He could have lingered far longer than they did, but the time came to check himself against the bill of fare and prices chalked on a blackboard behind the counter and count out what he owed: ten cents apiece for the bowls of chili, ten cents apiece for the generous slices of pie, the coffee being free, coming as it did with the food. He even left a nickel tip, and when the counterman called them gents and told them to hurry back, he didn’t feel like just another stiff down on his luck, but, for a fleeting moment, a man of potential and promise.

They stopped again for gas, and when the Model T was pecking down the road once more, Regus said, “I never had no chili fed me until this day and I’ll admit to it, but I’ll hand it to ye, I could eat a bowl of that six times a week.” He jerked his chin to one side and sucked his teeth in affirmation. “I wonder what they put in them old kidney beans to make em taste so grand.”

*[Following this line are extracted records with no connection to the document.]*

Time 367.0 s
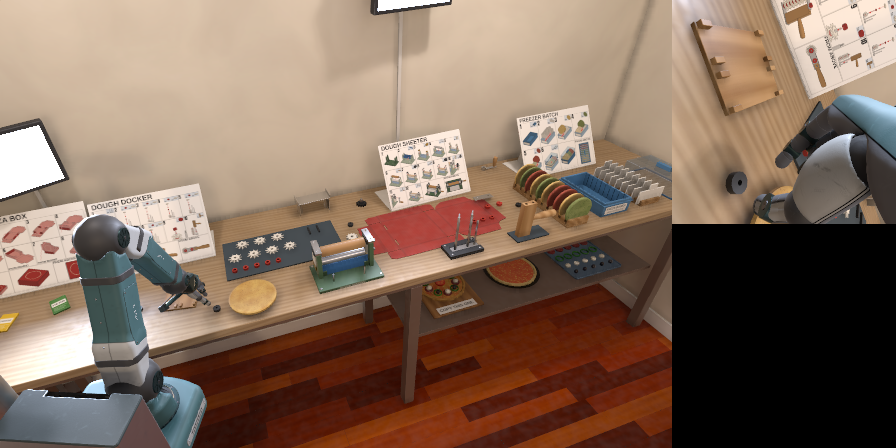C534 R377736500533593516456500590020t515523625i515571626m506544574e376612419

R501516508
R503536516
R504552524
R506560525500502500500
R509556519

“We’ll stop somewhere on the way back and have some more,” Music said.

“Well, now, I’ll hold ye to that, Bill Music; I surely will,” Regus said.

They made good time and had no more trouble until just before they crossed the Virginia line, where they were stopped once more by armed men and asked their business. Music told his story about the uncle in Tennessee with the pigs, and once again they were allowed to pass.

No one bothered them in Virginia, and they saw no more than two coal tipples in that whole corner of the state, although there were many small farms. As they were passing one, which looked particularly fertile and well kept, Music sat up suddenly in his seat. “Pull in here,” he said. “By God, I’ve got a notion we can drive right past them gun thugs on the way back.”

But when Music asked the farmer if he could buy some hay, the man shook his head sadly and explained that hay wasn’t worth anybody’s time to sell. Last year and the year before, those who had raised it for market could hardly give it away, so no one fooled with more than they needed for their own stock. At last, however, he gave Music the name of a man further down the road who just might have extra.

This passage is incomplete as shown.